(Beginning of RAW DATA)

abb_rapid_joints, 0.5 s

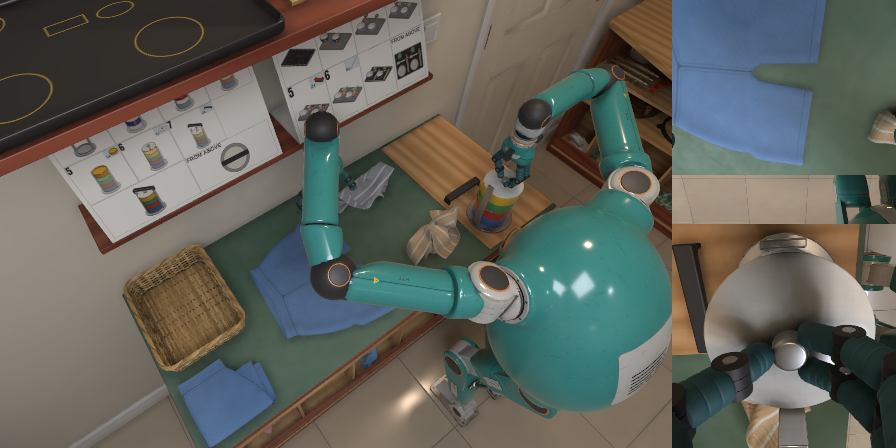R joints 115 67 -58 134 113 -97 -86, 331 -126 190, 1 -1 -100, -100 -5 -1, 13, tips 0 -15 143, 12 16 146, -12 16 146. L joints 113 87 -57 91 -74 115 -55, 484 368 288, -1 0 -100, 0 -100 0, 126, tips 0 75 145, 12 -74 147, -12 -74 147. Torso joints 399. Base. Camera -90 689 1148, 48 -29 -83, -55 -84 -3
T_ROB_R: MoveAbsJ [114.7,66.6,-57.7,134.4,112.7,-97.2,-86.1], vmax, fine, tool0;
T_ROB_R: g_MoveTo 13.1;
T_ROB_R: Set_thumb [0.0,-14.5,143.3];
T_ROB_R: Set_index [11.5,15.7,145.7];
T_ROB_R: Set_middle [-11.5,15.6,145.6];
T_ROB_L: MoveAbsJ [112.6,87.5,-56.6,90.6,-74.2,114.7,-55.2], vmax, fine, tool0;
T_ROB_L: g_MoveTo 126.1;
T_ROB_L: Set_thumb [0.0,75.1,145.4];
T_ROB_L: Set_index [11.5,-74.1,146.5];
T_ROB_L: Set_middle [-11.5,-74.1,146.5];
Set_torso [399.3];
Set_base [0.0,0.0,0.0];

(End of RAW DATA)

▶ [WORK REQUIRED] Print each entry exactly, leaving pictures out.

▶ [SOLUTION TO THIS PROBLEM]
abb_rapid_joints, 0.5 s

R joints 115 67 -58 134 113 -97 -86, 331 -126 190, 1 -1 -100, -100 -5 -1, 13, tips 0 -15 143, 12 16 146, -12 16 146. L joints 113 87 -57 91 -74 115 -55, 484 368 288, -1 0 -100, 0 -100 0, 126, tips 0 75 145, 12 -74 147, -12 -74 147. Torso joints 399. Base. Camera -90 689 1148, 48 -29 -83, -55 -84 -3
T_ROB_R: MoveAbsJ [114.7,66.6,-57.7,134.4,112.7,-97.2,-86.1], vmax, fine, tool0;
T_ROB_R: g_MoveTo 13.1;
T_ROB_R: Set_thumb [0.0,-14.5,143.3];
T_ROB_R: Set_index [11.5,15.7,145.7];
T_ROB_R: Set_middle [-11.5,15.6,145.6];
T_ROB_L: MoveAbsJ [112.6,87.5,-56.6,90.6,-74.2,114.7,-55.2], vmax, fine, tool0;
T_ROB_L: g_MoveTo 126.1;
T_ROB_L: Set_thumb [0.0,75.1,145.4];
T_ROB_L: Set_index [11.5,-74.1,146.5];
T_ROB_L: Set_middle [-11.5,-74.1,146.5];
Set_torso [399.3];
Set_base [0.0,0.0,0.0];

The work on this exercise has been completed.